Whilst most change management approaches focus on the 25% of interactions that happen in the planned formal space, he focuses our attention on how to work through the 75% of work conversations that happen in the informal spontaneous problem solving space.

Well that makes sense. This book is absolutely worth reading. It is full of interesting things like what network science tells us and how to create social tipping points.

Difficult Conversations: How to discuss what matters most (1999) by Douglas Stone, Bruce Patton & Sheila Heen of the Harvard Negotiation Project

The authors define difficult conversations as ones where there is a gap between what you are thinking and what you are saying. They offer 2 valuable things: a way to understand what is going on and a map to find your way through. For example, in understanding what is going on it helps to be aware that there are three streams going on in the conversation.

The “What Happened” conversation is the one where we get sucked into the trap of debating who is right and wrong. The “Feelings” conversation is there whether we like it or not. It is fruitless to remain in logic alone because unexpressed feelings will leak into the conversation in a less than helpful way if we do not address them directly.

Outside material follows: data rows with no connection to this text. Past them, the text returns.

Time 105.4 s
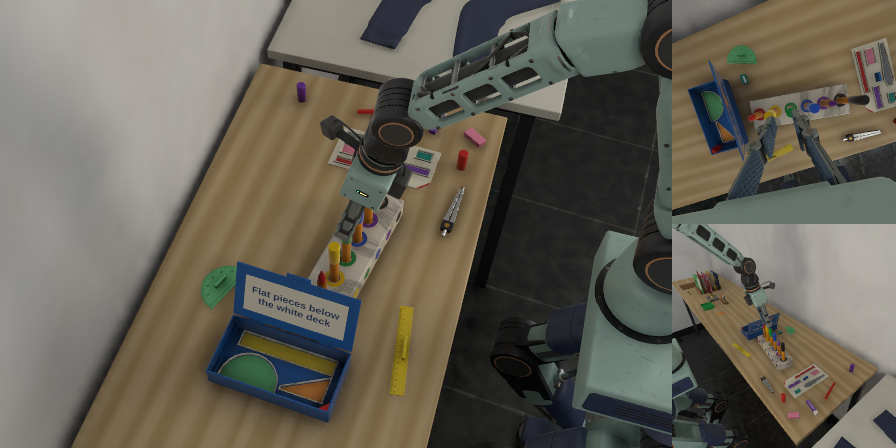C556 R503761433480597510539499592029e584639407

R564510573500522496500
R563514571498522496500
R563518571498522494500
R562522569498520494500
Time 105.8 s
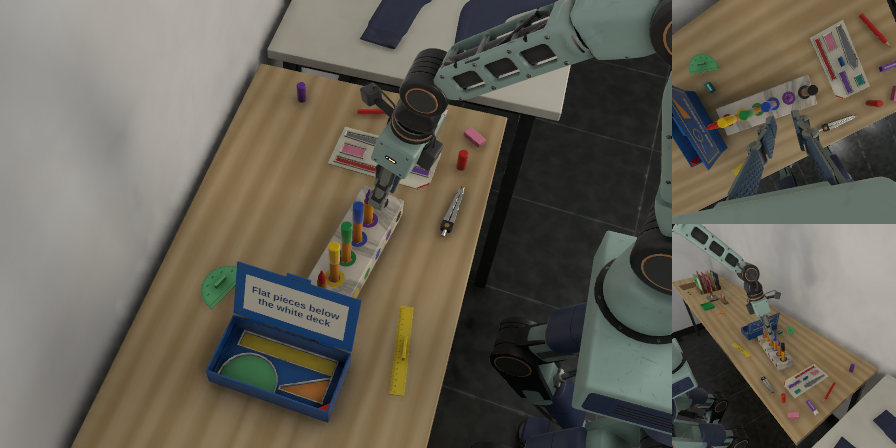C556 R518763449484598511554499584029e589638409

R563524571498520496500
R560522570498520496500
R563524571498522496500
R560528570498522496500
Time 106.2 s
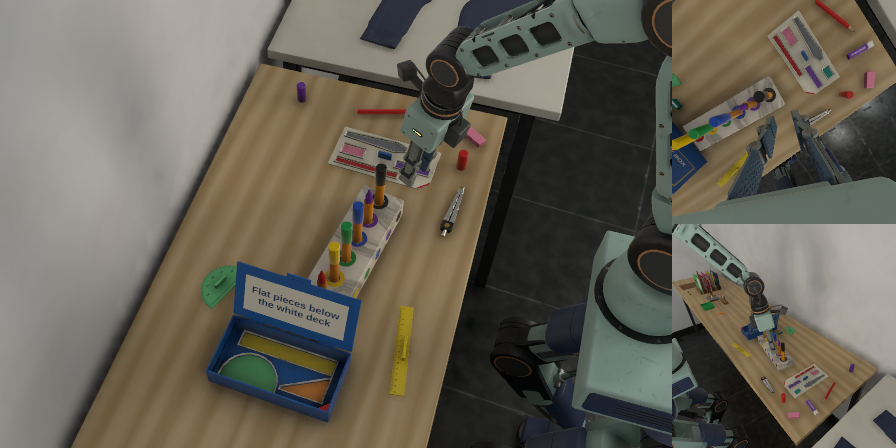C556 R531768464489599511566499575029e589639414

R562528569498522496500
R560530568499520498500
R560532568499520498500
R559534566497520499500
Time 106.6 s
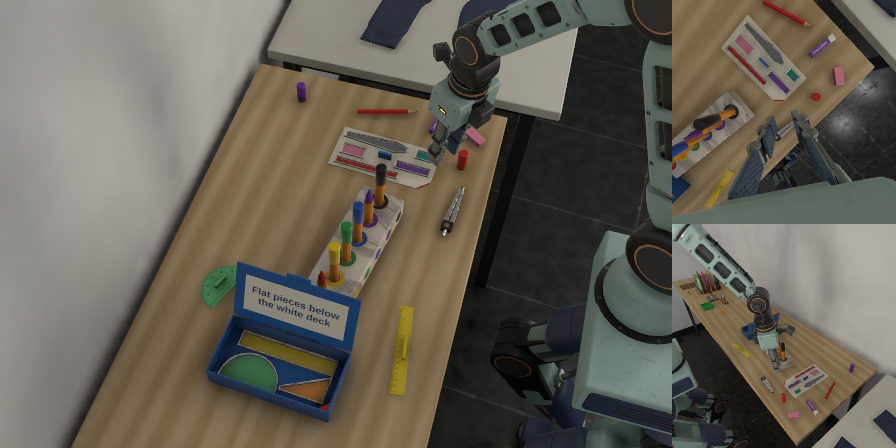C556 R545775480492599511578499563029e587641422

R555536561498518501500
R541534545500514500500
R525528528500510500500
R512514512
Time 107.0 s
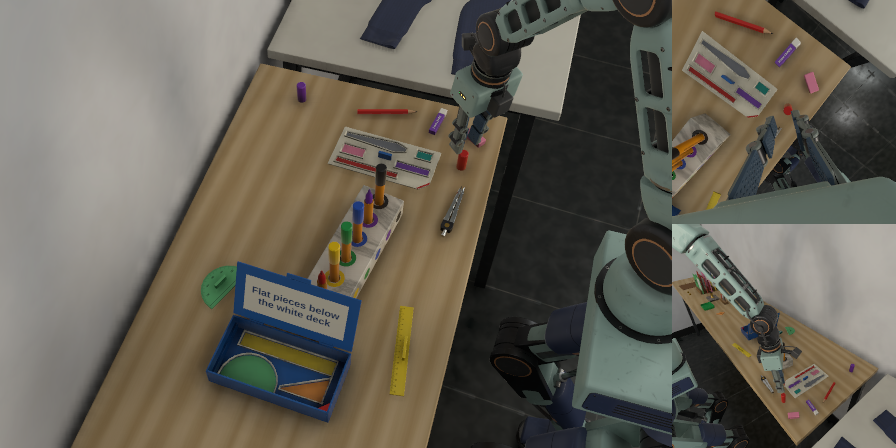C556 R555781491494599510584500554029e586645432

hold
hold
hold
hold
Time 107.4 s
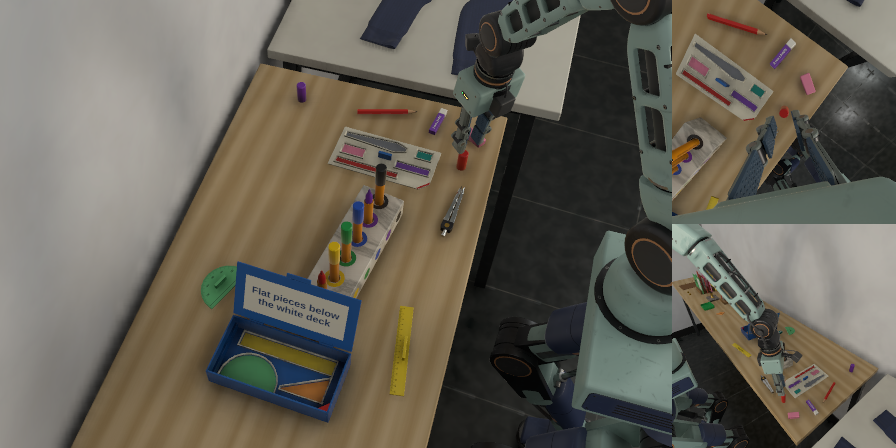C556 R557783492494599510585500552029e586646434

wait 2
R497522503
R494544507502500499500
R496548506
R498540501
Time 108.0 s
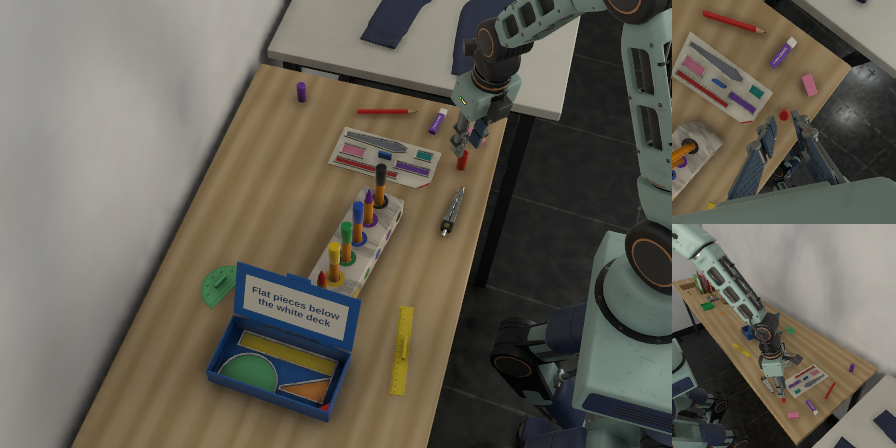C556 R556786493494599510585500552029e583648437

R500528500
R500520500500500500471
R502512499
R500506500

Thirdly, do not underestimate the threat to identity for all parties. Be aware of the “Identity” conversation. There are many practical suggestions in the book and we have used the wisdom from it numerous times since reading it.

Meetings Matter (2015) by Paul Axtell

I am not sure who would look for a book about how to have effective meetings because most people think they are good at them but this book is excellent and goes much deeper than just techniques.

For example he includes fundamentals for mastering effective conversation such as quality of attention and checking for the four C’s (clarity, candour, commitment and completion).

Mostly you see Axtell quoted in relation to making virtual meetings work and he does indeed have some very helpful suggestions around that. Anyone who facilitates meetings will find this book full of thoughtful and practical help.